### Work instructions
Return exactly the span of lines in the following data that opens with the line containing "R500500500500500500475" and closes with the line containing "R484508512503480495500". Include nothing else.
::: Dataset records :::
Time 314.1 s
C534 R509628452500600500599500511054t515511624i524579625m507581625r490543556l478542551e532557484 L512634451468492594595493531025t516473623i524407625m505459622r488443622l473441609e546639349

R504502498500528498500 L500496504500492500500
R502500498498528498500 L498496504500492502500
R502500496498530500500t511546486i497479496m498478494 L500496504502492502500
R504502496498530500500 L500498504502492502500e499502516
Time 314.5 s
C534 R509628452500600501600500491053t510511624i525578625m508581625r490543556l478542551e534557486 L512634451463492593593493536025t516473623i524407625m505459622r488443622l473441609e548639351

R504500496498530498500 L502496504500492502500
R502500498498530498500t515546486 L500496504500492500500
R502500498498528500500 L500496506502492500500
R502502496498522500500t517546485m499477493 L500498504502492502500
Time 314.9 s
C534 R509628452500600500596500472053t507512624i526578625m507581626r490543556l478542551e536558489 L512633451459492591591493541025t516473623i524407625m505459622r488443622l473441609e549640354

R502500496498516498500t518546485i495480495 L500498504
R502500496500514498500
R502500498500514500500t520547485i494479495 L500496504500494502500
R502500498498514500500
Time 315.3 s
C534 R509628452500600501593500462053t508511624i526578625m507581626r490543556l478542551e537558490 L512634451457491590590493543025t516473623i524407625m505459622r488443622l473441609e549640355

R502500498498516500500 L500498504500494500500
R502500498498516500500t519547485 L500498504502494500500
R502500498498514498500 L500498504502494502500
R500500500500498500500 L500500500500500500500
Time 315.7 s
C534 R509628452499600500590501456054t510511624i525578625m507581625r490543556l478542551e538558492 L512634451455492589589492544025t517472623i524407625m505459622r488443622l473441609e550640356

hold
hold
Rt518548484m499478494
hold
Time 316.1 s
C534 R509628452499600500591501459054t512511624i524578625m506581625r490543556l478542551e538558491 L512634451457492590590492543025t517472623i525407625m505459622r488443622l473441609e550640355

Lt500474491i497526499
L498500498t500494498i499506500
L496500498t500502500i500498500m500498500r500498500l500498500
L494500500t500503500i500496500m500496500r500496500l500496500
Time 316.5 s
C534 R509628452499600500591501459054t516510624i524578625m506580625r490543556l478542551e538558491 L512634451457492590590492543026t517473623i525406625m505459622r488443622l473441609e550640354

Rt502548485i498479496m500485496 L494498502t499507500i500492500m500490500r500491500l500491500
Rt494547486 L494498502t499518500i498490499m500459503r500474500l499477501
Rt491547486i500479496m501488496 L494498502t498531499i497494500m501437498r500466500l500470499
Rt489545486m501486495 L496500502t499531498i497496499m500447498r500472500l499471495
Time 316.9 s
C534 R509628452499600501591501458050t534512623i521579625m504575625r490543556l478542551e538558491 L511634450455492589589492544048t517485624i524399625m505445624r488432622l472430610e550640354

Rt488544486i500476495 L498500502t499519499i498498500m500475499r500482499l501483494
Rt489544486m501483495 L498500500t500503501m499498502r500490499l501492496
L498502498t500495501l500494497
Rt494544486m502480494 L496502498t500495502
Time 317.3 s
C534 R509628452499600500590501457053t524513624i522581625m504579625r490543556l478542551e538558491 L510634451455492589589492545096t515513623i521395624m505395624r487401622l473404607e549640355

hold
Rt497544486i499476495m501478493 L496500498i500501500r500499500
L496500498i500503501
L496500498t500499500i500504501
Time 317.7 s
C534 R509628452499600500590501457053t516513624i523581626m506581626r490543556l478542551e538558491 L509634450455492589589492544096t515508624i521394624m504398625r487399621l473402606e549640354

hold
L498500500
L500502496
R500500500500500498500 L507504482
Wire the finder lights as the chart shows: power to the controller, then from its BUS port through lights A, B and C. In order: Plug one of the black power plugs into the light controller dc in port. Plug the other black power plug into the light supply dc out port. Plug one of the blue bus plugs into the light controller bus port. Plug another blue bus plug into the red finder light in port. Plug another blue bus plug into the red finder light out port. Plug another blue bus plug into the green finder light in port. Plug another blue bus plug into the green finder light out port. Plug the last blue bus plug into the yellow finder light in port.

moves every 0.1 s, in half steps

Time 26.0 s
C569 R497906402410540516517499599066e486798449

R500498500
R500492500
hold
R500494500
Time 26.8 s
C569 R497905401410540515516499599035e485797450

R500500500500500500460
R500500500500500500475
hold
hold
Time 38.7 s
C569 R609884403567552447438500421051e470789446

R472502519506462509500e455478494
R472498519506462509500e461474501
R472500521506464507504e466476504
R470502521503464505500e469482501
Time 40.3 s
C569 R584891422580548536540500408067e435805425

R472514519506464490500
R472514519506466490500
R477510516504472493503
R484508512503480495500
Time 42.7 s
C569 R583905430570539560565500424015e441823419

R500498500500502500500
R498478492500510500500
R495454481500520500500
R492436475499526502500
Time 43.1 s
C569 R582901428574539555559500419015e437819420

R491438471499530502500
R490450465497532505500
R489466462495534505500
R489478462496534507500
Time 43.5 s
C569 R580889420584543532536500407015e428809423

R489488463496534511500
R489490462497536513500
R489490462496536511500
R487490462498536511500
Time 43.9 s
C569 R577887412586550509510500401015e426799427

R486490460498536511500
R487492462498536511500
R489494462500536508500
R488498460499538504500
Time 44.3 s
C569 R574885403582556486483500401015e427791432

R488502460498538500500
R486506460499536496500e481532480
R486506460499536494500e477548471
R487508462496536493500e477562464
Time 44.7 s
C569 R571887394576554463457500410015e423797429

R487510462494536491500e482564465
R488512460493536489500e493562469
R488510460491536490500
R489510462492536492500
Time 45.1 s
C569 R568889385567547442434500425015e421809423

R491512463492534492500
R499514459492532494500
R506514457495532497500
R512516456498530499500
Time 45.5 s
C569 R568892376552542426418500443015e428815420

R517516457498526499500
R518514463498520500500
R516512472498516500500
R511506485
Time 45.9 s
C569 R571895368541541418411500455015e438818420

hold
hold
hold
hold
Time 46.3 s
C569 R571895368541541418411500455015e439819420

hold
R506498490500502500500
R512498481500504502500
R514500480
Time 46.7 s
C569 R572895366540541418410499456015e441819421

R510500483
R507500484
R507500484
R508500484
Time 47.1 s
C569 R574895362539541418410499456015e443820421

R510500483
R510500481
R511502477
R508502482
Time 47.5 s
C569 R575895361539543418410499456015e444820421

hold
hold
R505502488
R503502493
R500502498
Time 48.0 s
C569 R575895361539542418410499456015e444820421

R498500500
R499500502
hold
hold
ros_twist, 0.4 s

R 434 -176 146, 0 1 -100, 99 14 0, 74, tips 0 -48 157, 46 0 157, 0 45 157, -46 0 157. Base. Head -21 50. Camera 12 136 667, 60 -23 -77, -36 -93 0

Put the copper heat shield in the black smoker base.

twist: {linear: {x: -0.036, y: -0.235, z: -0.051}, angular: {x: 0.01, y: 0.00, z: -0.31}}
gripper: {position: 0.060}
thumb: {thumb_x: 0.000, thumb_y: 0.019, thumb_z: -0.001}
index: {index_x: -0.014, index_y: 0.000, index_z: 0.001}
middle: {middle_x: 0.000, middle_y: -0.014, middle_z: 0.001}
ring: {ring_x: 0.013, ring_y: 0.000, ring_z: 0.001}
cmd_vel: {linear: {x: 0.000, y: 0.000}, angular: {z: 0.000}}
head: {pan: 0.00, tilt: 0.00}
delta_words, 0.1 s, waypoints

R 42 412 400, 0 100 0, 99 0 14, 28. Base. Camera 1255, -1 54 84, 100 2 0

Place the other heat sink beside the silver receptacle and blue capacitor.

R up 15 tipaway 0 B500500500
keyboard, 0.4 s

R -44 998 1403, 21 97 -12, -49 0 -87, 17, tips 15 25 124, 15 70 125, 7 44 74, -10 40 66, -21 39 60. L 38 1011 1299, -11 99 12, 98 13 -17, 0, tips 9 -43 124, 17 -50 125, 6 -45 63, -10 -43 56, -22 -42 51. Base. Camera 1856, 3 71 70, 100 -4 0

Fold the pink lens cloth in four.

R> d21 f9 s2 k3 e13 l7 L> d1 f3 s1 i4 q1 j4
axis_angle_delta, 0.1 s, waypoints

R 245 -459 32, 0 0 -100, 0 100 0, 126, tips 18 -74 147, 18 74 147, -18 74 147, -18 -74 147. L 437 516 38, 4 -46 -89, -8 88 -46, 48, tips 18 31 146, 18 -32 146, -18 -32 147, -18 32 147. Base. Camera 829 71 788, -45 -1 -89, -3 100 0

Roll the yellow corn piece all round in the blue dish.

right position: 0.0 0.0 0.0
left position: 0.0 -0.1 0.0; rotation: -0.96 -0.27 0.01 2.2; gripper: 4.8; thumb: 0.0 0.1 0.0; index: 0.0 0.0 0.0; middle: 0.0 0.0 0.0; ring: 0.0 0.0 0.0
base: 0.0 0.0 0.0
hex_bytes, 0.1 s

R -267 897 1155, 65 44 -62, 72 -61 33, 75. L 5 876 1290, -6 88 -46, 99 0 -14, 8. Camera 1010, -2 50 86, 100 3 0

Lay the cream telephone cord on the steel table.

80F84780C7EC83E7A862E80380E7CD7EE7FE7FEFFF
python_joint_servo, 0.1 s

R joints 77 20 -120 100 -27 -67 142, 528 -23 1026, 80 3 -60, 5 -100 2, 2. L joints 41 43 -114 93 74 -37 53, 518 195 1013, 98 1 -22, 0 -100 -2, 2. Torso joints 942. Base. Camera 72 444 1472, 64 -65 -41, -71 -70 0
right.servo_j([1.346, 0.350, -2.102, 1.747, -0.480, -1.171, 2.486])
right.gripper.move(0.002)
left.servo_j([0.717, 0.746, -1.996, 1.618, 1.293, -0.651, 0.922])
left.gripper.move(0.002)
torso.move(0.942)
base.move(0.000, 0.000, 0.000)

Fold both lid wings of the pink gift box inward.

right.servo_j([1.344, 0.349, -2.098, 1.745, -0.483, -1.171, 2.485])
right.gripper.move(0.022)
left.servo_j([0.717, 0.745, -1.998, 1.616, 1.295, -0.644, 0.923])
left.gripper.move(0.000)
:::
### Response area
R500500500500500500475
hold
hold
Time 38.7 s
C569 R609884403567552447438500421051e470789446

R472502519506462509500e455478494
R472498519506462509500e461474501
R472500521506464507504e466476504
R470502521503464505500e469482501
Time 40.3 s
C569 R584891422580548536540500408067e435805425

R472514519506464490500
R472514519506466490500
R477510516504472493503
R484508512503480495500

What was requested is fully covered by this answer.